Book Synopsis China's Muslims and Japan's Empire by : Kelly A. Hammond

Download or read book China's Muslims and Japan's Empire written by Kelly A. Hammond and published by UNC Press Books. This book was released on 2020-09-30 with total page 315 pages. Available in PDF, EPUB and Kindle. Book excerpt: In this transnational history of World War II, Kelly A. Hammond places Sino-Muslims at the center of imperial Japan's challenges to Chinese nation-building efforts. Revealing the little-known story of Japan's interest in Islam during its occupation of North China, Hammond shows how imperial Japanese aimed to defeat the Chinese Nationalists in winning the hearts and minds of Sino-Muslims, a vital minority population. Offering programs that presented themselves as protectors of Islam, the Japanese aimed to provide Muslims with a viable alternative—and, at the same time, to create new Muslim consumer markets that would, the Japanese hoped, act to subvert the existing global capitalist world order and destabilize the Soviets. This history can be told only by reinstating agency to Muslims in China who became active participants in the brokering and political jockeying between the Chinese Nationalists and the Japanese Empire. Hammond argues that the competition for their loyalty was central to the creation of the ethnoreligious identity of Muslims living on the Chinese mainland. Their wartime experience ultimately helped shape the formation of Sino-Muslims' religious identities within global Islamic networks, as well as their incorporation into the Chinese state, where the conditions of that incorporation remain unstable and contested to this day.

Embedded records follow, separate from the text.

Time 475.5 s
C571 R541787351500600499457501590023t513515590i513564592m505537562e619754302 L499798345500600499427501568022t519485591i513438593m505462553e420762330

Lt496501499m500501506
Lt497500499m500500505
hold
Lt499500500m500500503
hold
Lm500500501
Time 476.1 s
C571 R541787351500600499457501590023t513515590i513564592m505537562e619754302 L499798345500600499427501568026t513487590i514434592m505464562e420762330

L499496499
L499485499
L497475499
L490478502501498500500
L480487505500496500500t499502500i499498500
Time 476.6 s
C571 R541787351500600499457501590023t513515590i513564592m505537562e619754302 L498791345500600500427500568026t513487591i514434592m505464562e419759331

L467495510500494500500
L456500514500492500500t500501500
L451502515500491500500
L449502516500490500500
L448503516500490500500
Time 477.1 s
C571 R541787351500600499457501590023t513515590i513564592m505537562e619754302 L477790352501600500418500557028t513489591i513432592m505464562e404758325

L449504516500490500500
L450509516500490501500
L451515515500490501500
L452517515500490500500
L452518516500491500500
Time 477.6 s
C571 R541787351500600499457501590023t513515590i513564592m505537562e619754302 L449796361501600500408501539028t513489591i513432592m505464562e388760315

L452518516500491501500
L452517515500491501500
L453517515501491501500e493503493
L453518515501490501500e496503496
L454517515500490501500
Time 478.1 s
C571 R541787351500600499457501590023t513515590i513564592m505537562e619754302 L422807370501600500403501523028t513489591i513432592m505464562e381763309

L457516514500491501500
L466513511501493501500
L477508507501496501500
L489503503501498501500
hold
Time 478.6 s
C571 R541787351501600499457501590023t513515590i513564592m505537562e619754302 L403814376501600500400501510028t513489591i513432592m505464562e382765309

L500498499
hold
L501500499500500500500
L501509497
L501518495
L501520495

The Fall and Rise of the Islamic State

Download The Fall and Rise of the Islamic State PDF Online Free

Author :
Publisher : Princeton University Press
ISBN 13 : 1400824079
Total Pages : 200 pages
Book Rating : 4.4/5 (8 download)

DOWNLOAD NOW!


Book Synopsis The Fall and Rise of the Islamic State by : Noah Feldman

Download or read book The Fall and Rise of the Islamic State written by Noah Feldman and published by Princeton University Press. This book was released on 2009-01-10 with total page 200 pages. Available in PDF, EPUB and Kindle. Book excerpt: Perhaps no other Western writer has more deeply probed the bitter struggle in the Muslim world between the forces of religion and law and those of violence and lawlessness as Noah Feldman. His scholarship has defined the stakes in the Middle East today. Now, in this incisive book, Feldman tells the story behind the increasingly popular call for the establishment of the shari'a--the law of the traditional Islamic state--in the modern Muslim world. Western powers call it a threat to democracy. Islamist movements are winning elections on it. Terrorists use it to justify their crimes. What, then, is the shari'a? Given the severity of some of its provisions, why is it popular among Muslims? Can the Islamic state succeed--should it? Feldman reveals how the classical Islamic constitution governed through and was legitimated by law. He shows how executive power was balanced by the scholars who interpreted and administered the shari'a, and how this balance of power was finally destroyed by the tragically incomplete reforms of the modern era. The result has been the unchecked executive dominance that now distorts politics in so many Muslim states. Feldman argues that a modern Islamic state could provide political and legal justice to today's Muslims, but only if new institutions emerge that restore this constitutional balance of power. The Fall and Rise of the Islamic State gives us the sweeping history of the traditional Islamic constitution--its noble beginnings, its downfall, and the renewed promise it could hold for Muslims and Westerners alike.